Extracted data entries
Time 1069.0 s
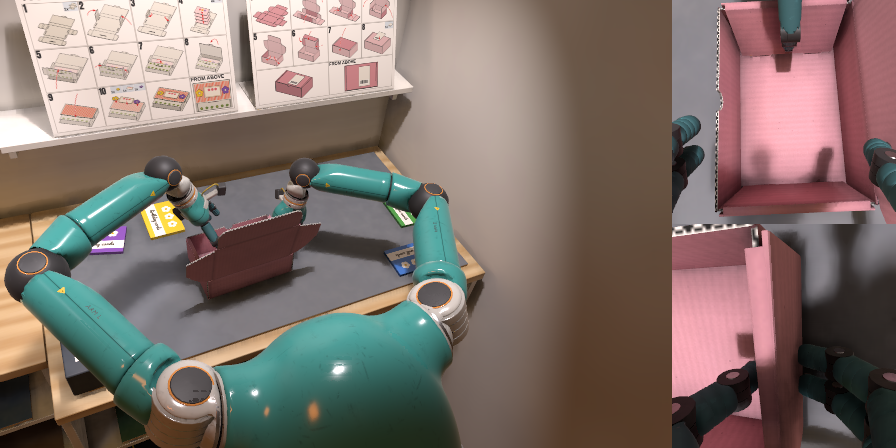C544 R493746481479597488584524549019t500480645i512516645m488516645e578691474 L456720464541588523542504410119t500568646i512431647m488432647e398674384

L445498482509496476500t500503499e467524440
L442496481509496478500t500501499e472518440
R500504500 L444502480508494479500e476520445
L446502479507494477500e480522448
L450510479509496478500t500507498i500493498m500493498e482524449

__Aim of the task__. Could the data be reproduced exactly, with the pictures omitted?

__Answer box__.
Time 1069.0 s
C544 R493746481479597488584524549019t500480645i512516645m488516645e578691474 L456720464541588523542504410119t500568646i512431647m488432647e398674384

L445498482509496476500t500503499e467524440
L442496481509496478500t500501499e472518440
R500504500 L444502480508494479500e476520445
L446502479507494477500e480522448
L450510479509496478500t500507498i500493498m500493498e482524449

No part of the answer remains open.